Thursday, July 9, 2009

Toss it away into the fire.

What we're left with are memories.

My earliest memories are disjointed, jumping from place to place and person to person. They make it seem like I grew up in fits and starts, jerking from 2 years to 4 years to 5 to 7 to 9. The earliest one I have is of a plane--is it any wonder, then, that I love them so much now? I was standing at the window, looking at the clouds quietly. I couldn't have been older than 2 or 3.

Another favorite of mine was one of the first days I spent in Connecticut. It was summer, the sky a brilliant, endless blue punctuated with lazy white clouds. The soccer field back then was near the elementary school, once that has since been leveled to make way for a newer, bigger elementary school. I stood there awkwardly, too proud to hide behind my mom, but too nervous to walk out by myself and meet the other girls and boys. Lucky for me, I didn't have to worry. The best friend I've ever had charged right up to me, short, freckled, fiery. "Are you new here?" For an 8 year old, she seemed to possess an awful lot of authority. I nodded timidly.

And then she said the five words that made all the difference in the world to me: "Wanna be my soccer buddy?" Samm and I have been inseparable ever since.

The moment that everything changed the first time has an innocent memory attached to it. I had just come home from school. It was one of the last days of 7th grade, and I made a beeline for the kitchen the way I always did. Dad intercepted me, coming up out of the basement to ask how my day was. We talked idly for a moment, and I made some kind of joke about the move we'd been worrying about for so long. Dad laughed, and then he looked me in the eye. "You do know we're moving, right? It's final. They want us there by August." I nodded and shrugged it off, raiding the pantry rather than considering the implications of what he had just said. I wonder what my dad expected me to do, if I surprised him by taking it so well. But when you're 12, the phrase long-term impact is a foreign one.

The goodbye--that one is still vivid.
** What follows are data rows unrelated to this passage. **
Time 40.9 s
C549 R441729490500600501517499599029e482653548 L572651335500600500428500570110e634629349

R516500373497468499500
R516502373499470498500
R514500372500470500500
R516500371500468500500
All four of my best friends showed up, even the one I wasn't sure would come. We all congregated in my driveway, laughing nervously and making small talk about meaningless things. The white SUV loomed behind us, crammed to bursting with suitcases, snacks, and entertainment. My mom was already crying but trying to laugh it off with her own friends while my brothers were in the car, whining about wanting to get a move on.
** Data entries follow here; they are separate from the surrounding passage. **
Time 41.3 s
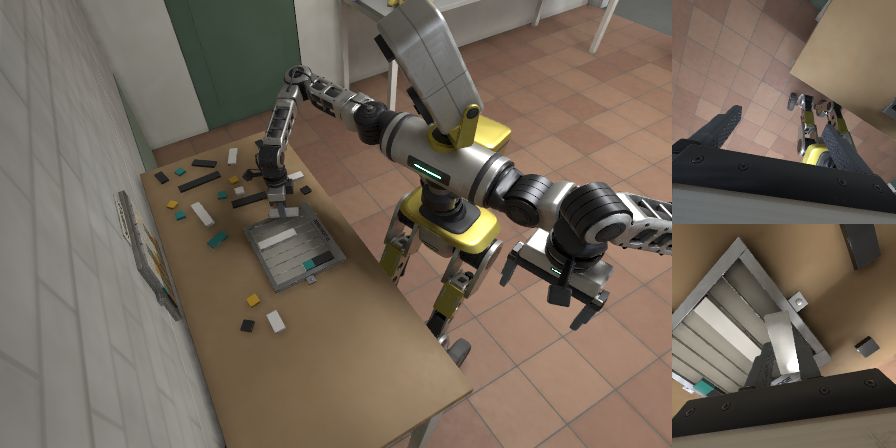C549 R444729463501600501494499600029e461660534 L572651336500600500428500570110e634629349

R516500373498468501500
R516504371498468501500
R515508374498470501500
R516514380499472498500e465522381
What sticks out most in that memory is the gap. The four of us--Kendall, Sam (there was only one m then), Maggie, and I--formed up one last time in a row for the final photo op, all of us smiling boldly, the picture of youthful friendship. And then I was walking to the car and getting in, but the other three still stood there, a hole in the middle where I should have been.
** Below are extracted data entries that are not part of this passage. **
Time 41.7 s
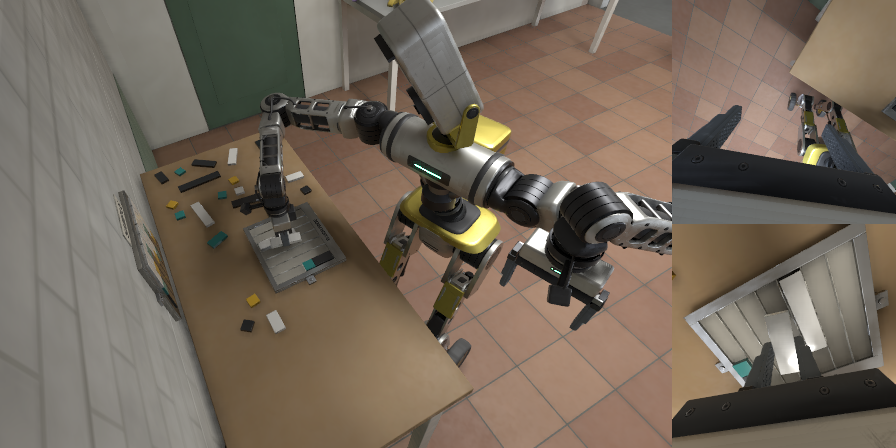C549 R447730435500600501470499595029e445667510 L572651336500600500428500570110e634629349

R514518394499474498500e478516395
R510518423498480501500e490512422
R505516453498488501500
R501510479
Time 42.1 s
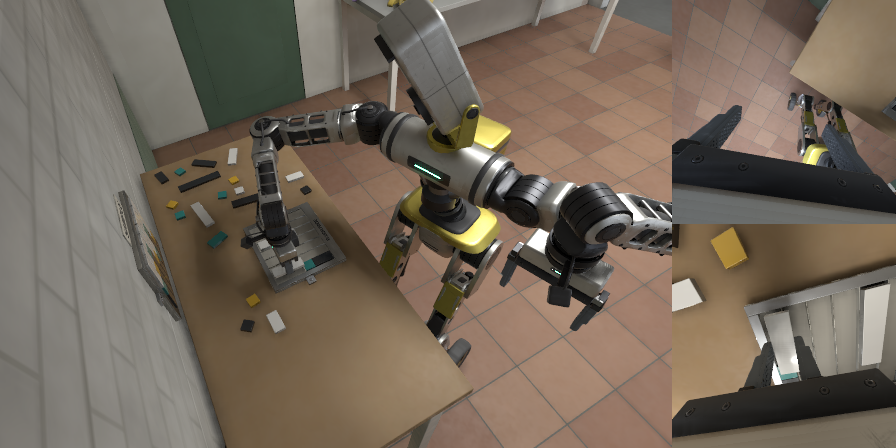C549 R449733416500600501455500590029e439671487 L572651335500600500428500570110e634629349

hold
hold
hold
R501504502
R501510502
That hole has changed since then. My friend summed it up best: When I left, it was like I left a round hole. But since then, the hole has turned to a square, only I'm still a round peg. Yeah, I fit in some ways, but in the end, you can't fully get over so much time apart.

And since then, I've made new memories. So many that I don't know where to start. I can't imagine how it will be when I'm 80, what kind of state I'll be in then. Maybe that's why God graces us with forgetfulness by then, just so we can stay sane.

I think I'll be ready for that twisted sanity.